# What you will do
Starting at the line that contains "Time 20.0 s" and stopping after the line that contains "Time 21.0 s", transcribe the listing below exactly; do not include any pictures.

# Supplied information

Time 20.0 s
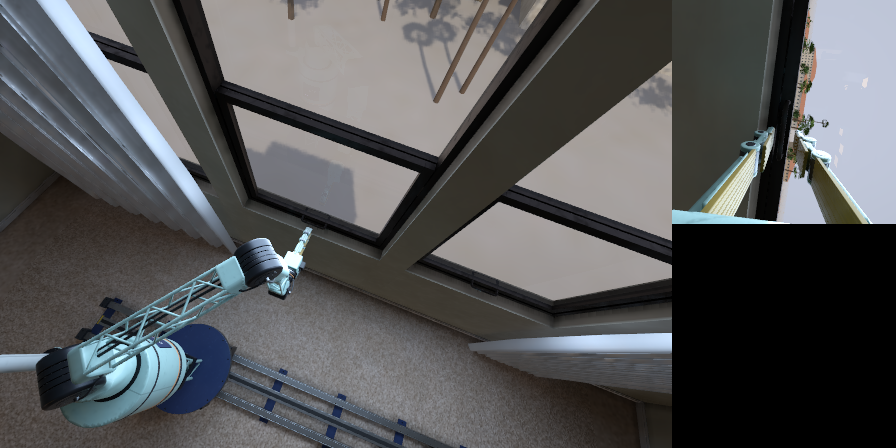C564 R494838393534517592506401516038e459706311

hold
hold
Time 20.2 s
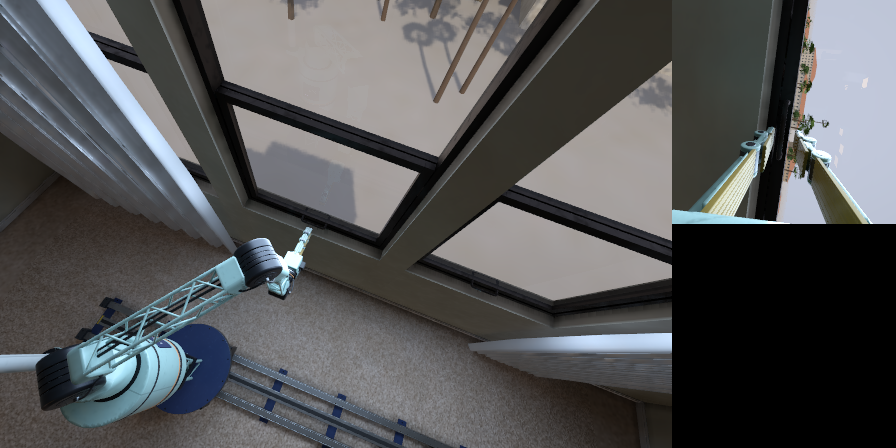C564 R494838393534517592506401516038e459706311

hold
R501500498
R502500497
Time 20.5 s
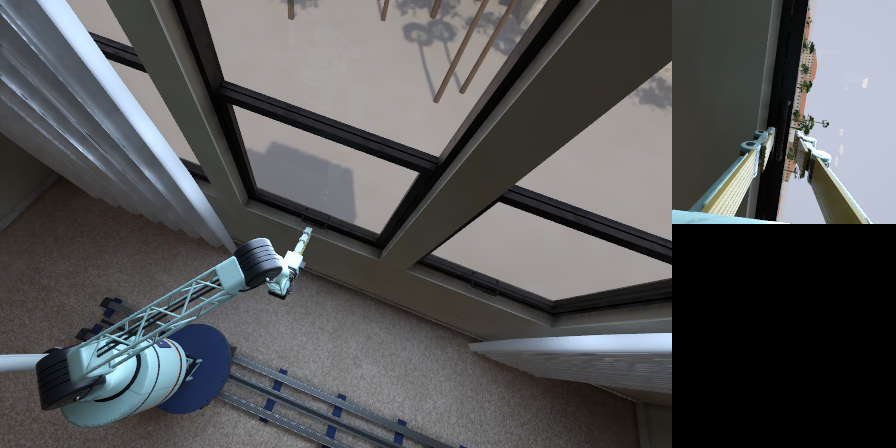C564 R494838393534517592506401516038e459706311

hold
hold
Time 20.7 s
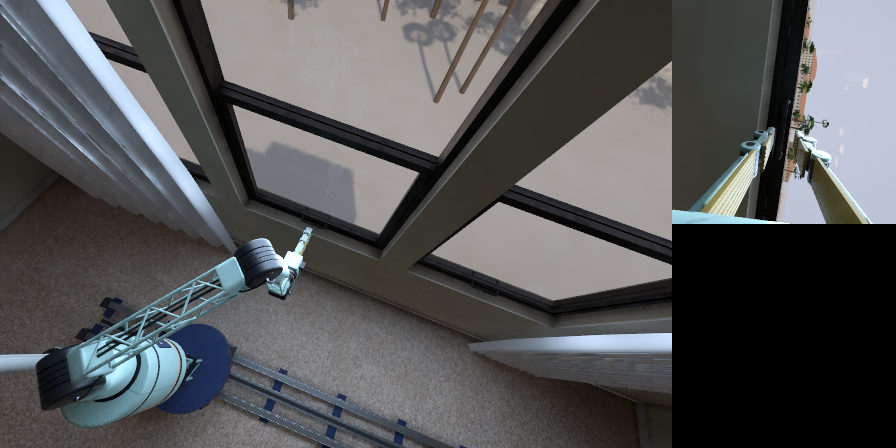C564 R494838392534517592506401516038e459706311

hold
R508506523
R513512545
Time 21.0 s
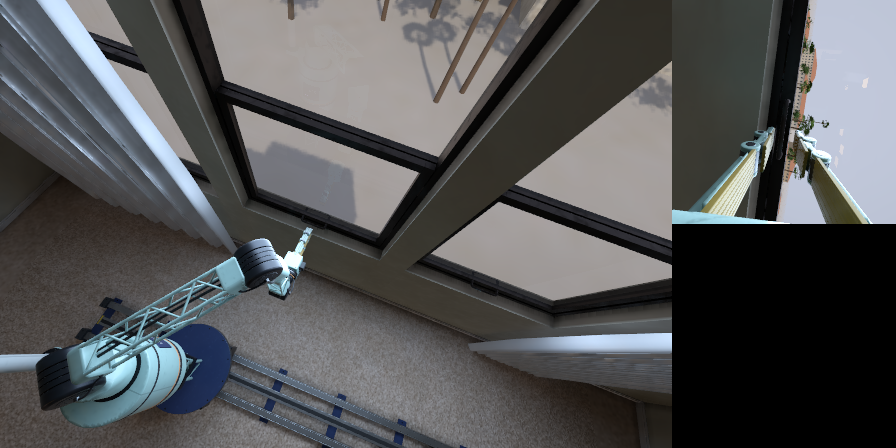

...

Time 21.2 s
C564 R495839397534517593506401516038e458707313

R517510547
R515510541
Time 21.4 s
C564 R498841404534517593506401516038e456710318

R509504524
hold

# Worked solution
Time 20.0 s
C564 R494838393534517592506401516038e459706311

hold
hold
Time 20.2 s
C564 R494838393534517592506401516038e459706311

hold
R501500498
R502500497
Time 20.5 s
C564 R494838393534517592506401516038e459706311

hold
hold
Time 20.7 s
C564 R494838392534517592506401516038e459706311

hold
R508506523
R513512545
Time 21.0 s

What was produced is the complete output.